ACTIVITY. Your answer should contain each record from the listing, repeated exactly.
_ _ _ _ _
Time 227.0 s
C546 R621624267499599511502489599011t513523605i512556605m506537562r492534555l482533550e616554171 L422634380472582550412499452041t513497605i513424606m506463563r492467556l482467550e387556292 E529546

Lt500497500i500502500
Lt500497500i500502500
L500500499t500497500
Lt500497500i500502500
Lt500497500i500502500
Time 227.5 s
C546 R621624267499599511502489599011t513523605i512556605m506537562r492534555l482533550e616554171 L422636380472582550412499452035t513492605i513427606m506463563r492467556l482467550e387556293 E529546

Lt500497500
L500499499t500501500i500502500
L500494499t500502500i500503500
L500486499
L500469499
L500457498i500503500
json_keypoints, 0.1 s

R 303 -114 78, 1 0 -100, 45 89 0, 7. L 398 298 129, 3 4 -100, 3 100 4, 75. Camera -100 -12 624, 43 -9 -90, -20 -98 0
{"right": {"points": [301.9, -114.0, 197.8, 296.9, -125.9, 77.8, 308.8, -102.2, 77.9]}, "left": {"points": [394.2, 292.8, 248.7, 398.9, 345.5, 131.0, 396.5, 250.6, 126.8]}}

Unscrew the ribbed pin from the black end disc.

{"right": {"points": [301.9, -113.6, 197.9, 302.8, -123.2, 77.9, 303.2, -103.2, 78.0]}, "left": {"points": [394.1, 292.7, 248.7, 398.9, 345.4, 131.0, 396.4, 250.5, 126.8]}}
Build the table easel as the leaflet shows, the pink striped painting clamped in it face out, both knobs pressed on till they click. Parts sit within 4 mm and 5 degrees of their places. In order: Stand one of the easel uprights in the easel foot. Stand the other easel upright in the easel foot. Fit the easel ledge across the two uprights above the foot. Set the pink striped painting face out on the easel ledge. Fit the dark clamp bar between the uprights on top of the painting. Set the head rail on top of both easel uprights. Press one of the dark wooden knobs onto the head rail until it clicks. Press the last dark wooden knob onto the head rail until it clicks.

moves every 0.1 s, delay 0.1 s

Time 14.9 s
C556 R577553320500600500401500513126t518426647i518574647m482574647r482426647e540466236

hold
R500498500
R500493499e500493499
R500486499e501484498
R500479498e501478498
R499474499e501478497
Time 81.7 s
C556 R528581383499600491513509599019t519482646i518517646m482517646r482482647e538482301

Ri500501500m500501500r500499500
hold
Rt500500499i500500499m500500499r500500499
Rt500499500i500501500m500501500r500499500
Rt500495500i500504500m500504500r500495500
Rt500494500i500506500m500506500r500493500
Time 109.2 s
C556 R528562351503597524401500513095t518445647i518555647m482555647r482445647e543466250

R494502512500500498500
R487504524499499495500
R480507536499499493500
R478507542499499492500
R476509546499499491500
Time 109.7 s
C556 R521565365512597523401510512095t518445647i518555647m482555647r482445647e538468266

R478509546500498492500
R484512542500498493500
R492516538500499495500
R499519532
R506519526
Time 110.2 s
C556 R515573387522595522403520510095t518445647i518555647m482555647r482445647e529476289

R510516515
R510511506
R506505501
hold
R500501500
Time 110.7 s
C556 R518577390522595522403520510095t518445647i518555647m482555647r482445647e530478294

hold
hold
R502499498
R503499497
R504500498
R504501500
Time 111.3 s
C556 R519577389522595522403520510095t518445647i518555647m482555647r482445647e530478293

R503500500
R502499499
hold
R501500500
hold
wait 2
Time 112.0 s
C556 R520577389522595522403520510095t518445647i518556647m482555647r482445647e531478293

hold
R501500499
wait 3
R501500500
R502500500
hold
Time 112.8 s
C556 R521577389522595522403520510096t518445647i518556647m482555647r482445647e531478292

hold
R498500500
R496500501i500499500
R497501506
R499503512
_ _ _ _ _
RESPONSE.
Time 227.0 s
C546 R621624267499599511502489599011t513523605i512556605m506537562r492534555l482533550e616554171 L422634380472582550412499452041t513497605i513424606m506463563r492467556l482467550e387556292 E529546

Lt500497500i500502500
Lt500497500i500502500
L500500499t500497500
Lt500497500i500502500
Lt500497500i500502500
Time 227.5 s
C546 R621624267499599511502489599011t513523605i512556605m506537562r492534555l482533550e616554171 L422636380472582550412499452035t513492605i513427606m506463563r492467556l482467550e387556293 E529546

Lt500497500
L500499499t500501500i500502500
L500494499t500502500i500503500
L500486499
L500469499
L500457498i500503500
json_keypoints, 0.1 s

R 303 -114 78, 1 0 -100, 45 89 0, 7. L 398 298 129, 3 4 -100, 3 100 4, 75. Camera -100 -12 624, 43 -9 -90, -20 -98 0
{"right": {"points": [301.9, -114.0, 197.8, 296.9, -125.9, 77.8, 308.8, -102.2, 77.9]}, "left": {"points": [394.2, 292.8, 248.7, 398.9, 345.5, 131.0, 396.5, 250.6, 126.8]}}

Unscrew the ribbed pin from the black end disc.

{"right": {"points": [301.9, -113.6, 197.9, 302.8, -123.2, 77.9, 303.2, -103.2, 78.0]}, "left": {"points": [394.1, 292.7, 248.7, 398.9, 345.4, 131.0, 396.4, 250.5, 126.8]}}
Build the table easel as the leaflet shows, the pink striped painting clamped in it face out, both knobs pressed on till they click. Parts sit within 4 mm and 5 degrees of their places. In order: Stand one of the easel uprights in the easel foot. Stand the other easel upright in the easel foot. Fit the easel ledge across the two uprights above the foot. Set the pink striped painting face out on the easel ledge. Fit the dark clamp bar between the uprights on top of the painting. Set the head rail on top of both easel uprights. Press one of the dark wooden knobs onto the head rail until it clicks. Press the last dark wooden knob onto the head rail until it clicks.

moves every 0.1 s, delay 0.1 s

Time 14.9 s
C556 R577553320500600500401500513126t518426647i518574647m482574647r482426647e540466236

hold
R500498500
R500493499e500493499
R500486499e501484498
R500479498e501478498
R499474499e501478497
Time 81.7 s
C556 R528581383499600491513509599019t519482646i518517646m482517646r482482647e538482301

Ri500501500m500501500r500499500
hold
Rt500500499i500500499m500500499r500500499
Rt500499500i500501500m500501500r500499500
Rt500495500i500504500m500504500r500495500
Rt500494500i500506500m500506500r500493500
Time 109.2 s
C556 R528562351503597524401500513095t518445647i518555647m482555647r482445647e543466250

R494502512500500498500
R487504524499499495500
R480507536499499493500
R478507542499499492500
R476509546499499491500
Time 109.7 s
C556 R521565365512597523401510512095t518445647i518555647m482555647r482445647e538468266

R478509546500498492500
R484512542500498493500
R492516538500499495500
R499519532
R506519526
Time 110.2 s
C556 R515573387522595522403520510095t518445647i518555647m482555647r482445647e529476289

R510516515
R510511506
R506505501
hold
R500501500
Time 110.7 s
C556 R518577390522595522403520510095t518445647i518555647m482555647r482445647e530478294

hold
hold
R502499498
R503499497
R504500498
R504501500
Time 111.3 s
C556 R519577389522595522403520510095t518445647i518555647m482555647r482445647e530478293

R503500500
R502499499
hold
R501500500
hold
wait 2
Time 112.0 s
C556 R520577389522595522403520510095t518445647i518556647m482555647r482445647e531478293

hold
R501500499
wait 3
R501500500
R502500500
hold
Time 112.8 s
C556 R521577389522595522403520510096t518445647i518556647m482555647r482445647e531478292

hold
R498500500
R496500501i500499500
R497501506
R499503512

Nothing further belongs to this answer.